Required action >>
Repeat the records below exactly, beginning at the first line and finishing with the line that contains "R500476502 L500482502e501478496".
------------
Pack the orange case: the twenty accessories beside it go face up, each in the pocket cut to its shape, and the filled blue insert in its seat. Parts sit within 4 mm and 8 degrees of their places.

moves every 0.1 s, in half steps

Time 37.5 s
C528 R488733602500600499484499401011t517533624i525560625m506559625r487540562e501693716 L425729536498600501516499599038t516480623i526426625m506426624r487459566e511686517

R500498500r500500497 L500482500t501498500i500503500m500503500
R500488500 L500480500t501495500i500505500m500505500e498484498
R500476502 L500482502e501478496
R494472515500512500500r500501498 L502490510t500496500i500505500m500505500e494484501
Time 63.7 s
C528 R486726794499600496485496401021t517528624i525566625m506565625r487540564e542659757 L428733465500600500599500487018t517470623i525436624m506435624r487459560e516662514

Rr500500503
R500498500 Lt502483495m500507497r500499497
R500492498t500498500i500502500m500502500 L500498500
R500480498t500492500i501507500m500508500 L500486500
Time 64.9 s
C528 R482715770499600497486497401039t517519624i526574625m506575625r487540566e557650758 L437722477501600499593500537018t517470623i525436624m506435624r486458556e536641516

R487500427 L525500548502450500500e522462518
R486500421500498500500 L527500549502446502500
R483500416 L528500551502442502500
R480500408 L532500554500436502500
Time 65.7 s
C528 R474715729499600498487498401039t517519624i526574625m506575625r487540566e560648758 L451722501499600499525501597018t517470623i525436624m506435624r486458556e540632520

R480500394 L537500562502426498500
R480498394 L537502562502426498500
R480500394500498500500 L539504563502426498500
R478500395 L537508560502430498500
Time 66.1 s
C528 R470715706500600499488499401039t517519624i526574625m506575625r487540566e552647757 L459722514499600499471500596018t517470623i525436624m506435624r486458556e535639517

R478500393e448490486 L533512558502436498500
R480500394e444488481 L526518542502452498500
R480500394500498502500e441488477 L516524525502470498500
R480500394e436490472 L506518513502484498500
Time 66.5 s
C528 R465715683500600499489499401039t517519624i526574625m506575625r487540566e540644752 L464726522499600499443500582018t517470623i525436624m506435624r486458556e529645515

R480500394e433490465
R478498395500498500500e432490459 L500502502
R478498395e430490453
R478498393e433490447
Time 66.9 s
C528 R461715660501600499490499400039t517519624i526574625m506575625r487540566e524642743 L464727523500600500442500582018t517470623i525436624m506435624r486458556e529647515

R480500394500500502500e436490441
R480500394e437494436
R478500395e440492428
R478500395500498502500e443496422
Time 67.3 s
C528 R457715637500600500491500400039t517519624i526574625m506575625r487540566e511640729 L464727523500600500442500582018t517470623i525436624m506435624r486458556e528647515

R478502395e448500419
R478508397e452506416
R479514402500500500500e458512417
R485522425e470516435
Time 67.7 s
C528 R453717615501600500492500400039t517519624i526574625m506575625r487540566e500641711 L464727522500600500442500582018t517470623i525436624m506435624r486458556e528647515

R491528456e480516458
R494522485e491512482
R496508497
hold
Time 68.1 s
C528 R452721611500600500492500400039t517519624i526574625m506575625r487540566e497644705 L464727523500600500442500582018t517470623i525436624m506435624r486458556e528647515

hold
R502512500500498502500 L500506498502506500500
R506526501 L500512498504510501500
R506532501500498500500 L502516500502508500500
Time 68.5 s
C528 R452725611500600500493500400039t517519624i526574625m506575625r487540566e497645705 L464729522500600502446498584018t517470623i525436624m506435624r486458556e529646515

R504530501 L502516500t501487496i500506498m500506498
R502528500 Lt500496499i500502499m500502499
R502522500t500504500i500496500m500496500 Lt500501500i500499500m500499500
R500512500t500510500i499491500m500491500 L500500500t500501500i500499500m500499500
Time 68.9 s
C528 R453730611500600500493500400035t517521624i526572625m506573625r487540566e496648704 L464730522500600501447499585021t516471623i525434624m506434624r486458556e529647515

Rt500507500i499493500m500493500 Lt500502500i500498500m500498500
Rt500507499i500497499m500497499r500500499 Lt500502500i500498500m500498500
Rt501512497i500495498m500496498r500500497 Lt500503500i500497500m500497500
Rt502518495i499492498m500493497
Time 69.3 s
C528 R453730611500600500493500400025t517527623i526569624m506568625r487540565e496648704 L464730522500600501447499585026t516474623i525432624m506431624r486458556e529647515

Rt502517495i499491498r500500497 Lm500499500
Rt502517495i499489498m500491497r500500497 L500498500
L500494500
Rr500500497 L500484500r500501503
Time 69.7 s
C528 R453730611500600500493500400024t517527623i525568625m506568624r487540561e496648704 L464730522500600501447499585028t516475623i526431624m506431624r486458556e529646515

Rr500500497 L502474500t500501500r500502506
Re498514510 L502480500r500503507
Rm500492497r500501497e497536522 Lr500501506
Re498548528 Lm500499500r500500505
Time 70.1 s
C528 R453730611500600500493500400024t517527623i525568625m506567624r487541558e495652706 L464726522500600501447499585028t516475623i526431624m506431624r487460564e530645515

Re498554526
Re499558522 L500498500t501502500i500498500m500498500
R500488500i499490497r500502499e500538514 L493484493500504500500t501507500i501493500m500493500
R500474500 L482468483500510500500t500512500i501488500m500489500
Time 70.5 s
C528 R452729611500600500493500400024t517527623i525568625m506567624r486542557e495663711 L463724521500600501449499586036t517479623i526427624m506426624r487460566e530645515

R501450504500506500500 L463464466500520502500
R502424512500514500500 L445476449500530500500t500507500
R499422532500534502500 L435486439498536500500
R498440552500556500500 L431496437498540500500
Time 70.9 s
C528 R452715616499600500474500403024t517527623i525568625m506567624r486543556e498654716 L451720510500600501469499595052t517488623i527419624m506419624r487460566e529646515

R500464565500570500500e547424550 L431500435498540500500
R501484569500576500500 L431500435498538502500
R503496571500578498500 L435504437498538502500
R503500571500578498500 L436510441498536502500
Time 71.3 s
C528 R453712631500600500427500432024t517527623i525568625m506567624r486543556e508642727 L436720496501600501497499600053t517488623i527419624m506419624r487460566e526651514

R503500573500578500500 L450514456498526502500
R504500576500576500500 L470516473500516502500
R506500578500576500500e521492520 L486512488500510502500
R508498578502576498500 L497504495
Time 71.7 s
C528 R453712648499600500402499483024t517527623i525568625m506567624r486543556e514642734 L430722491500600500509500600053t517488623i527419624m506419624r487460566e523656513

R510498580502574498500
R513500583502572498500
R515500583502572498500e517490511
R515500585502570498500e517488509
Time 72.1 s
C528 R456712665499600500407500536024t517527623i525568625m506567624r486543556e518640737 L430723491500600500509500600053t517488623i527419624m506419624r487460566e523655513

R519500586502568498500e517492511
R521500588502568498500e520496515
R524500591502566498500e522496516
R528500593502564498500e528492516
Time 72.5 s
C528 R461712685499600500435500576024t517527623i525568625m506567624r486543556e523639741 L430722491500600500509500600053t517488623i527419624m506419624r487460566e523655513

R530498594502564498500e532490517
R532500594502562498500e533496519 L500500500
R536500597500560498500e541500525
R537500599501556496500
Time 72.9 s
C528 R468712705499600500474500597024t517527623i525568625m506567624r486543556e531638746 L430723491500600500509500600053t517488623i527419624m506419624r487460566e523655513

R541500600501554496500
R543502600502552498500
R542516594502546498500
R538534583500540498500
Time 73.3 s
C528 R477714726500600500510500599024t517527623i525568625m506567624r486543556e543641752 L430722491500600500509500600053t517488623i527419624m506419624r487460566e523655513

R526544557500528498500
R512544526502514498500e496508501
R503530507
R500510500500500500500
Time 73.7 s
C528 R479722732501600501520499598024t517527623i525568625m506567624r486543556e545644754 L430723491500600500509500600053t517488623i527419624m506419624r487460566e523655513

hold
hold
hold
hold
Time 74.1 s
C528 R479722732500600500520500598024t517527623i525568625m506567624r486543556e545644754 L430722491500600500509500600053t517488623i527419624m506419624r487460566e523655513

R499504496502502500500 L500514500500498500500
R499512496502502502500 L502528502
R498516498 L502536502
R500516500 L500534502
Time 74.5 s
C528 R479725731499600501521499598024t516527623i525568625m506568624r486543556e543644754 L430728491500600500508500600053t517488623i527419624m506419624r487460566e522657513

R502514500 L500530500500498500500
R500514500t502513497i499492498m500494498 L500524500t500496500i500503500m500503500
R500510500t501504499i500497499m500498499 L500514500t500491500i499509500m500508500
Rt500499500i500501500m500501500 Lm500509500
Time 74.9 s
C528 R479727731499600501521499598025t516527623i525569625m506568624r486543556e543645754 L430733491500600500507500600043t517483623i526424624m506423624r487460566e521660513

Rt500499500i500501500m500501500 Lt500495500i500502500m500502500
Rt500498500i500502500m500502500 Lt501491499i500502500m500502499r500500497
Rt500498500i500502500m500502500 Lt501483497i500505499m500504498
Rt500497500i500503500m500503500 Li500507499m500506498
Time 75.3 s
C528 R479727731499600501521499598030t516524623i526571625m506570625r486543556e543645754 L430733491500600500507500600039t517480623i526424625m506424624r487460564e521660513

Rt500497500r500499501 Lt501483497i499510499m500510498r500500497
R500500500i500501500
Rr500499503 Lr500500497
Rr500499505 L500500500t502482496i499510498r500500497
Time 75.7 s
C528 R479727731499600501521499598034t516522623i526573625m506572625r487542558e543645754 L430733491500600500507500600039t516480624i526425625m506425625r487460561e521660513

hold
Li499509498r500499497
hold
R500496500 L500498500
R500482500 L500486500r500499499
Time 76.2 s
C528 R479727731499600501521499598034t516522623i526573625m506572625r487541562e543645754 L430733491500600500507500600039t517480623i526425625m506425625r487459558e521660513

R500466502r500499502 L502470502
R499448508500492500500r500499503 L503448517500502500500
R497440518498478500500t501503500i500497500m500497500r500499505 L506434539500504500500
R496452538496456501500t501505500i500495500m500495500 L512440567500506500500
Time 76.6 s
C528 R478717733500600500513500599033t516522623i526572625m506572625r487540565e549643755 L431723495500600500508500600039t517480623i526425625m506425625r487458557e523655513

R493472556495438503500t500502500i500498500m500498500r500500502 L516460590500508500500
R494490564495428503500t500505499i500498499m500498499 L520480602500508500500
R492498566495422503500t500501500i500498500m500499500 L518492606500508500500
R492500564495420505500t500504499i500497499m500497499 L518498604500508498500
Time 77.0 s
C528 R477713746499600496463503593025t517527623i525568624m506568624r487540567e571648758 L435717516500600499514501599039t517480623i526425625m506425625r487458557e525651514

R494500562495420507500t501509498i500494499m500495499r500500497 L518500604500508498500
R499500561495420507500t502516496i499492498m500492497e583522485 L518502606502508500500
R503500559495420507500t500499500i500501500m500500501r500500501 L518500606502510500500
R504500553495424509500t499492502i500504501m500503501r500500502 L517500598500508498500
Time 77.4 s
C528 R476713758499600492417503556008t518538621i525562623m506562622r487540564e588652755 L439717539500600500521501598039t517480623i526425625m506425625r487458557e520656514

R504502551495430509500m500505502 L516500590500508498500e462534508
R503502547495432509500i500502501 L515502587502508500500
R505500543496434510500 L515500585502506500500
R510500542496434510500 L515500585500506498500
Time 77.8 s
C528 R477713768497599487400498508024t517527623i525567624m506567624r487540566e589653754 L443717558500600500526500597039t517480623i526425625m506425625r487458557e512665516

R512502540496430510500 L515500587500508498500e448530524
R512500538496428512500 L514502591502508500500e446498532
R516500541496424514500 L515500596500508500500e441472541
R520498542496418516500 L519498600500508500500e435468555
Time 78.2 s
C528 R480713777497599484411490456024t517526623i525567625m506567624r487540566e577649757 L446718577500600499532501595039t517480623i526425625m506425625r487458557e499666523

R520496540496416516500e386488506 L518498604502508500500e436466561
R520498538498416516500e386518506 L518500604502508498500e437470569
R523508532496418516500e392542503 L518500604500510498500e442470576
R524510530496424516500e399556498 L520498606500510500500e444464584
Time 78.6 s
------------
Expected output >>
Pack the orange case: the twenty accessories beside it go face up, each in the pocket cut to its shape, and the filled blue insert in its seat. Parts sit within 4 mm and 8 degrees of their places.

moves every 0.1 s, in half steps

Time 37.5 s
C528 R488733602500600499484499401011t517533624i525560625m506559625r487540562e501693716 L425729536498600501516499599038t516480623i526426625m506426624r487459566e511686517

R500498500r500500497 L500482500t501498500i500503500m500503500
R500488500 L500480500t501495500i500505500m500505500e498484498
R500476502 L500482502e501478496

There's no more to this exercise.